With that distinction in mind, listen to the way James summarized the outcomes of the two competing wisdoms:
But if you have bitter jealousy and selfish ambition in your hearts, do not boast and be false to the truth. . . . For where jealousy and selfish ambition exist, there will be disorder and every vile practice. But the wisdom from above is first pure, then peaceable, gentle, open to reason, full of mercy and good fruits, impartial and sincere.
True wisdom, then, begins with God. It treats others as fellow creatures, made by and for God; and companions with us under God’s loving care and direction.
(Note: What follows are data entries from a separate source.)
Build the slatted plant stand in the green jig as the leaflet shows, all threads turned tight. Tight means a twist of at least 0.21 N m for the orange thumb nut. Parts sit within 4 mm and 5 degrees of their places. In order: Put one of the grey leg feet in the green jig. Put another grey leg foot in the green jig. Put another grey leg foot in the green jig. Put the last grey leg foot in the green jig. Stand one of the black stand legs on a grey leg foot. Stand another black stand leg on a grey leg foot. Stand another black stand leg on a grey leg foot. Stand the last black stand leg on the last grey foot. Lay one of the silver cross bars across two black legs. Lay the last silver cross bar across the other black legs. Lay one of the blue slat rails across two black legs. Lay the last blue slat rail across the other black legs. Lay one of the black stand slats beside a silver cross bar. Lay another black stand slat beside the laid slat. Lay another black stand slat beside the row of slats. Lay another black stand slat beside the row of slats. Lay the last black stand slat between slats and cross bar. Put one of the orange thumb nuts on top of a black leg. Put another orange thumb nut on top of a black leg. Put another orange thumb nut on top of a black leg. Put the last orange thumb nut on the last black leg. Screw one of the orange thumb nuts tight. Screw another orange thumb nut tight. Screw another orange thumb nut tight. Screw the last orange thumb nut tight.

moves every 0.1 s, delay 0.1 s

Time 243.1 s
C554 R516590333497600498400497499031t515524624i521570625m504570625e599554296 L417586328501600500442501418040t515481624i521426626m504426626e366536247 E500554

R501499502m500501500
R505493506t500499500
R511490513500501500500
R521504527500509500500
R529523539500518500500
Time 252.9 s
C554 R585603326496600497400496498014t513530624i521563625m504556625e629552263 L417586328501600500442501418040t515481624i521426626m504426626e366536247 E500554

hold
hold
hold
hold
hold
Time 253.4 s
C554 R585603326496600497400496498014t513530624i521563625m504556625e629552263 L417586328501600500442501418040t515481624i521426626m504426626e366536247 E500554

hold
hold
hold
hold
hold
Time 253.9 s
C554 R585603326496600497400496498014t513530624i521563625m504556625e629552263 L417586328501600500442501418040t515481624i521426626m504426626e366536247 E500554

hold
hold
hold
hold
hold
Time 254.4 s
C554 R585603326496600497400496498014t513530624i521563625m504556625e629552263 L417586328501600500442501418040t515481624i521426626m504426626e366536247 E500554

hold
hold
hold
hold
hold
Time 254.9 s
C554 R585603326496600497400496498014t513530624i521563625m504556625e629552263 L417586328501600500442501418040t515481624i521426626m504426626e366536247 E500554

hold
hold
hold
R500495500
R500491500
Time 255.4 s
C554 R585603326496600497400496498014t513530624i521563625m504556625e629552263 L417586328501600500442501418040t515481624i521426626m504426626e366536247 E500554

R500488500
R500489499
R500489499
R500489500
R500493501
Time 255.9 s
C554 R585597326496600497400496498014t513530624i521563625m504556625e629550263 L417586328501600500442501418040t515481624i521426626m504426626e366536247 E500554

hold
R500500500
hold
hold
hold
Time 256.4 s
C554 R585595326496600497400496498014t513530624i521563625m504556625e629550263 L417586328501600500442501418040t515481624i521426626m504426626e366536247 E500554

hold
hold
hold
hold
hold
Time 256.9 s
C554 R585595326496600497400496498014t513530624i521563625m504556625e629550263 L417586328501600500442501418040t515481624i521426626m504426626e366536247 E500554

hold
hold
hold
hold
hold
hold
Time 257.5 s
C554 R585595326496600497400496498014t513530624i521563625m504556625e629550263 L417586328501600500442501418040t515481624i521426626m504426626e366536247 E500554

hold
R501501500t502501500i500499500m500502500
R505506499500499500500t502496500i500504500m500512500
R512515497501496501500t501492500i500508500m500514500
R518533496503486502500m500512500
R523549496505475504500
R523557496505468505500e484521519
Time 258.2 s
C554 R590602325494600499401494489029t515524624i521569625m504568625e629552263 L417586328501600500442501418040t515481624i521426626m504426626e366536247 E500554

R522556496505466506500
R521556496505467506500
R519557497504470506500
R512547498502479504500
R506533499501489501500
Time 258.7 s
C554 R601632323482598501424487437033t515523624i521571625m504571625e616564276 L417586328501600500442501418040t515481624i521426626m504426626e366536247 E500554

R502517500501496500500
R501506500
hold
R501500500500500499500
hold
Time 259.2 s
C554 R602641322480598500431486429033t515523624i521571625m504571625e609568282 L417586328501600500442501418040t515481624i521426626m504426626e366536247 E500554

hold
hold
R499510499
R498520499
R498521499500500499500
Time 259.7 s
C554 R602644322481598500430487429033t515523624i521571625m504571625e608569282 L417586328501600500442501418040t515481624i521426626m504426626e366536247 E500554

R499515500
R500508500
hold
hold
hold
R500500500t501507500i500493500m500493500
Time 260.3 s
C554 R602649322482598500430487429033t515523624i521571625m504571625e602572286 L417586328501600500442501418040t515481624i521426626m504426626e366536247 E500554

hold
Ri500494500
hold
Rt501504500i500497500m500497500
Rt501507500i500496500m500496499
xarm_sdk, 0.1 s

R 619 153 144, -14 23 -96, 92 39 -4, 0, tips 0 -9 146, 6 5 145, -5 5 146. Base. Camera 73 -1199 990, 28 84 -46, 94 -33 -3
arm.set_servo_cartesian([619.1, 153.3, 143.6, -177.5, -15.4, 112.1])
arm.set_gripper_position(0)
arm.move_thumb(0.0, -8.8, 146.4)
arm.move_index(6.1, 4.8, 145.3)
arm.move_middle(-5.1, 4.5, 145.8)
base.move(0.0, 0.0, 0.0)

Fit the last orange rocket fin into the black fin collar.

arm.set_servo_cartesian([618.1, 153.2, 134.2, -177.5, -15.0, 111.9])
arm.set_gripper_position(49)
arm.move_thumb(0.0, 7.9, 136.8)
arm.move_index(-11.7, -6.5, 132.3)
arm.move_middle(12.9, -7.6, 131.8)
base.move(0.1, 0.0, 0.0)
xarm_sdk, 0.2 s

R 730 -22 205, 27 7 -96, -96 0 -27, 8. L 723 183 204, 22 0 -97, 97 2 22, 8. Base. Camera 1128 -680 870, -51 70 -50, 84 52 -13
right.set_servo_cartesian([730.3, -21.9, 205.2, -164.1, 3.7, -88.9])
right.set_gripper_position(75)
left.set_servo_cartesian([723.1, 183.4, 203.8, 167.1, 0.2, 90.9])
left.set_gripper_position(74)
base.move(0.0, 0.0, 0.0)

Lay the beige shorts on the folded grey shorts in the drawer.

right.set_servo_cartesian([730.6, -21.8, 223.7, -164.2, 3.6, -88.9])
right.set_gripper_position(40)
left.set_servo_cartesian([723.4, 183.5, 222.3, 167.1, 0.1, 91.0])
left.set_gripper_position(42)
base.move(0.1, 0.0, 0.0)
It makes life work!
But the alternative wisdom begins with self at the center allows a person to be a “winner” in office politics; and it allows a person to “beat the system”; and it has a self-centered source, in the wiles of the serpent who calls God a liar.
One wisdom is rooted in the true reality in which God’s love is at work, and our wisdom is aligned with him and with his love. The other starts with a love of self, and it leaves everyone else at risk. It is a wisdom located in the knowledge of evil the serpent offered us in Eden.
I prefer the wisdom from above, and pray for that wisdom to grow each day. And it starts with my delight in Jesus, the author of all creation . . . who also loves me, and you.